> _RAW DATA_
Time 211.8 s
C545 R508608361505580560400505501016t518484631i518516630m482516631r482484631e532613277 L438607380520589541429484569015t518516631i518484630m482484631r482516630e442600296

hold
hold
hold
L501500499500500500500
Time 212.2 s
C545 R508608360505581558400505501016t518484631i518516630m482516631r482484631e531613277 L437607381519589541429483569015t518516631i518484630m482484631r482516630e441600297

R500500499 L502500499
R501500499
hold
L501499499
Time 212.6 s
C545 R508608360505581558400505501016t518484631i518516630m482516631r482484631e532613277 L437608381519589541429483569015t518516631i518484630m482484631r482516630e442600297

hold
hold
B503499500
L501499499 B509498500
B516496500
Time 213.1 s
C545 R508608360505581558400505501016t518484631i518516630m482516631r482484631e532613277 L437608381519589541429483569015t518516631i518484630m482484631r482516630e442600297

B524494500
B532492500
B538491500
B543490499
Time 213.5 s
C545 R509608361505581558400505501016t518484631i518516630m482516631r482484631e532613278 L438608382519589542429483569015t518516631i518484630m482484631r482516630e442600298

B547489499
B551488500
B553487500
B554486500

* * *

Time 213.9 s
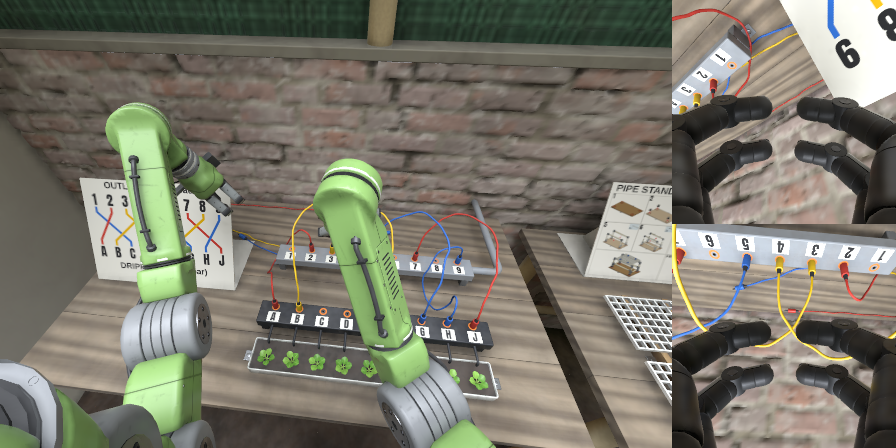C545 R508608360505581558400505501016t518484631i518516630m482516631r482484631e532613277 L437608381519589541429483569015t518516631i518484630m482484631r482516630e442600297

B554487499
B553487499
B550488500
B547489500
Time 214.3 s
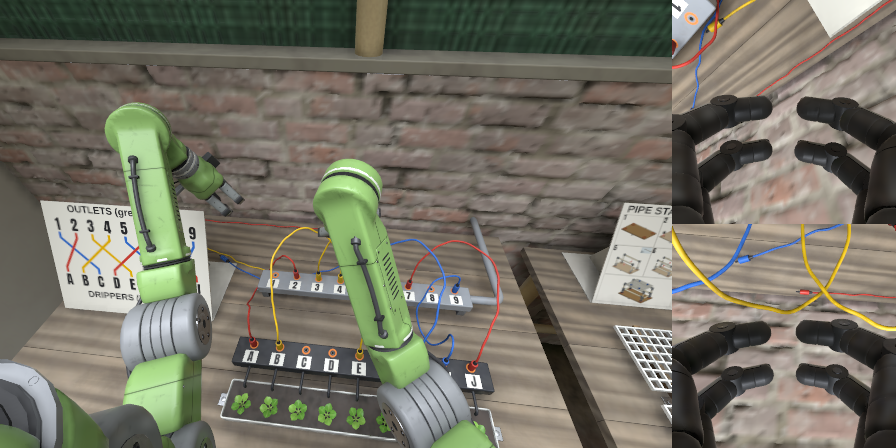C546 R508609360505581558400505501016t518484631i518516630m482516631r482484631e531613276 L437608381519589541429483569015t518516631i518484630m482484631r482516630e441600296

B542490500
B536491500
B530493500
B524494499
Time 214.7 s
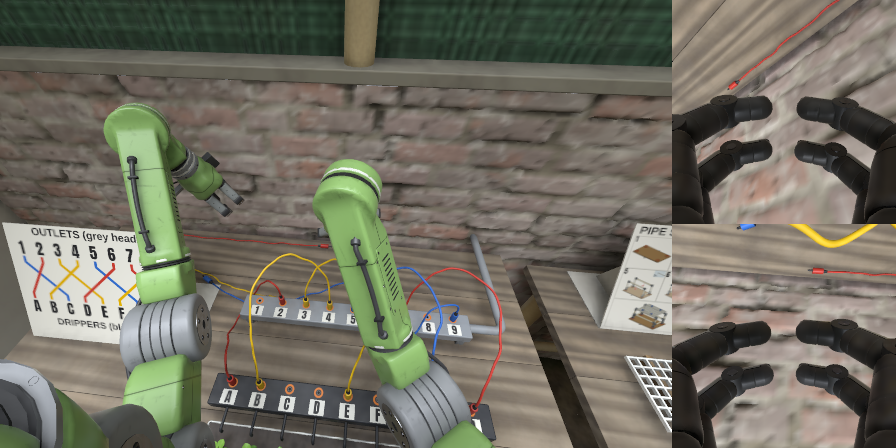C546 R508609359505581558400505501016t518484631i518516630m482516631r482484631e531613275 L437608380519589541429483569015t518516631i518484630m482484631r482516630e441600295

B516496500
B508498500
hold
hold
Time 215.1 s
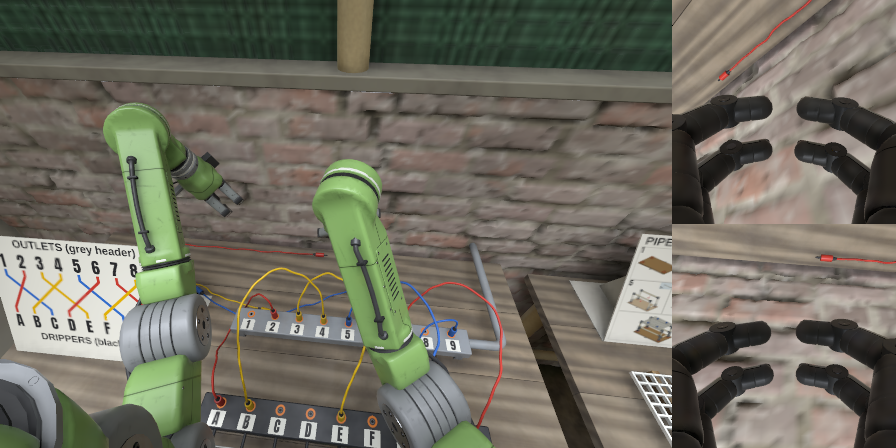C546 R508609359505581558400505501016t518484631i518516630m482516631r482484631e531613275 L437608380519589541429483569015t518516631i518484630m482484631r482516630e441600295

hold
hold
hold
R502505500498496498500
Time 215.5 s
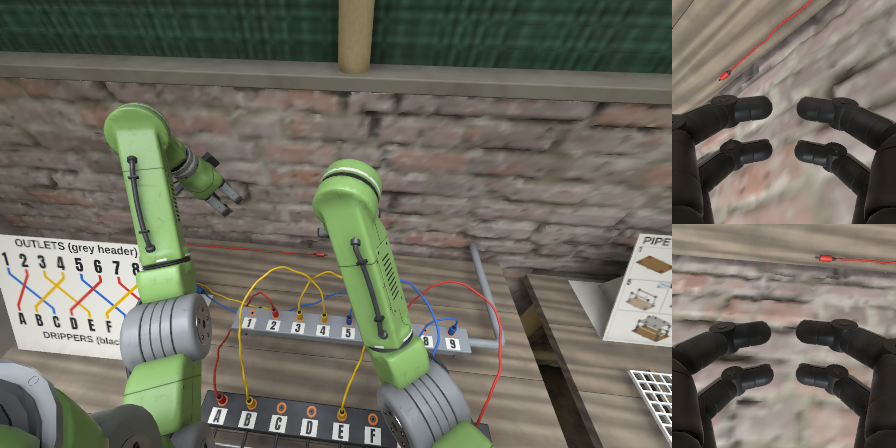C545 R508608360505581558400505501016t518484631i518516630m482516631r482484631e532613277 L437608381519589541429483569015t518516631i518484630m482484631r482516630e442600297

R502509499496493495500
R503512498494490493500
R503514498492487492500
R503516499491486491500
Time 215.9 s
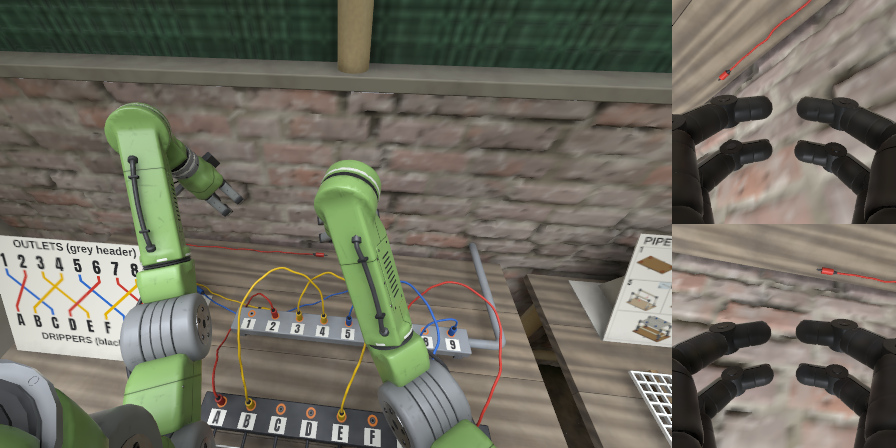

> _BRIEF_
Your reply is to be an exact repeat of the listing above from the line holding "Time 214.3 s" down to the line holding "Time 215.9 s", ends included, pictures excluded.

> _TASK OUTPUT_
Time 214.3 s
C546 R508609360505581558400505501016t518484631i518516630m482516631r482484631e531613276 L437608381519589541429483569015t518516631i518484630m482484631r482516630e441600296

B542490500
B536491500
B530493500
B524494499
Time 214.7 s
C546 R508609359505581558400505501016t518484631i518516630m482516631r482484631e531613275 L437608380519589541429483569015t518516631i518484630m482484631r482516630e441600295

B516496500
B508498500
hold
hold
Time 215.1 s
C546 R508609359505581558400505501016t518484631i518516630m482516631r482484631e531613275 L437608380519589541429483569015t518516631i518484630m482484631r482516630e441600295

hold
hold
hold
R502505500498496498500
Time 215.5 s
C545 R508608360505581558400505501016t518484631i518516630m482516631r482484631e532613277 L437608381519589541429483569015t518516631i518484630m482484631r482516630e442600297

R502509499496493495500
R503512498494490493500
R503514498492487492500
R503516499491486491500
Time 215.9 s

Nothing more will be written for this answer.